Por Raúl Landini Ebner

La reciente fiscalización de la Contraloría reveló que miles de funcionarios públicos usaron licencias médicas mientras vacacionaban en el extranjero. No es un error aislado: es el reflejo de una enfermedad más profunda, incubada en un modelo que privilegia el éxito personal sobre el bien común. En ese contexto, lo público se ve como botín, no como compromiso.
En Chile, la corrupción no escandaliza porque rara vez se sanciona con rigor. A los grandes defraudadores no se les encarcela: se les manda a “clases de ética”. Ese gesto simbólico confirma que, en nuestro país, lo ilegal puede ser tolerable si se tiene poder. La norma se convierte en un juego de simulación.
Mientras tanto, lo público es tomado como escenario de clientelismo. Se reparten cargos, se desvían recursos, se usan plataformas estatales para campañas políticas disfrazadas de gestión. La prescindencia se viola con prolijidad técnica, y el mérito es reemplazado por la fidelidad. En ese entorno, la ética es vista como ingenuidad.
Muchos se preguntan: ¿por qué los funcionarios públicos están sujetos a un estatuto especial? La respuesta es clara: administran lo que es de todos. Su rol es institucional, no solo laboral. Como escribió Locke, quienes ejercen funciones del poder público deben someterse a reglas diferentes, porque lo que representan no les pertenece.
Y pese a los abusos, hay que decirlo con fuerza: la mayoría de los empleados públicos cumplen su labor con probidad, compromiso y vocación de servicio. En hospitales, municipios, escuelas y servicios, sostienen con dignidad una estructura que otros se esfuerzan en debilitar.

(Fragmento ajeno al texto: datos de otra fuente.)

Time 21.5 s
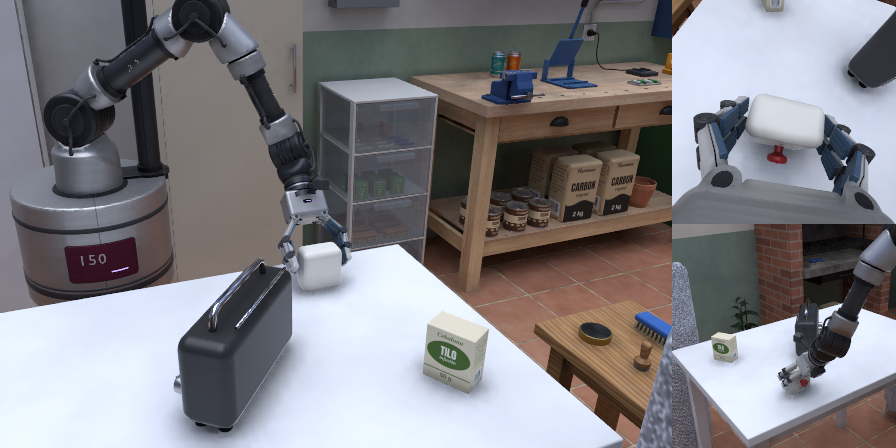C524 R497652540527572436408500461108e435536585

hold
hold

El problema es que el mismo estatuto que impone deberes también ha sido convertido en escudo para proteger a los deshonestos. En el sector privado, robar implica despido inmediato. En el Estado, a menudo se protege al infractor, mientras el honesto calla por temor.

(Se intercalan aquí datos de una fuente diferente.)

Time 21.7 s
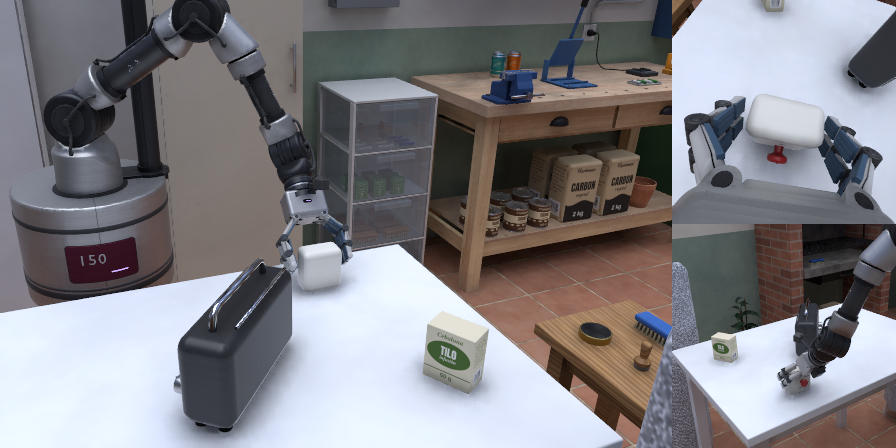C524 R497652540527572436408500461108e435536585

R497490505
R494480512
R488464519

Porque sí, la ley obliga a denunciar, pero el miedo es real. Miedo a represalias, a perder el puesto, al acoso institucional. Basta ver la gravedad del problema para entenderlo: la Ley Karin nació precisamente para enfrentar el acoso laboral dentro del aparato público. ¿Cómo esperar que un funcionario denuncie una red de corrupción, si sabe que puede ser aislado o perseguido?

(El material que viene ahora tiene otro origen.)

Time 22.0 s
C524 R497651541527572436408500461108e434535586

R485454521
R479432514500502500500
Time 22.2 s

Se requieren reformas estructurales que incluyan canales seguros y anónimos para denunciar. Pero también necesitamos una reconstrucción ética que devuelva sentido a la idea de servicio público. Que inspire, que enseñe, que proteja.
Como escribió Simone Weil, “la responsabilidad es la forma más pura del amor”. Ese amor por lo común, por lo que es de todos, debe volver al centro de la vida cívica. Porque si no lo hacemos, la degradación de lo público continuará. No como escándalo, sino como normalidad. Y cuando lo público se pierde, solo queda el desierto de lo individual. Lo común es lo único que puede salvarnos. Y reconstruirlo es la única tarea verdaderamente urgente de nuestro tiempo.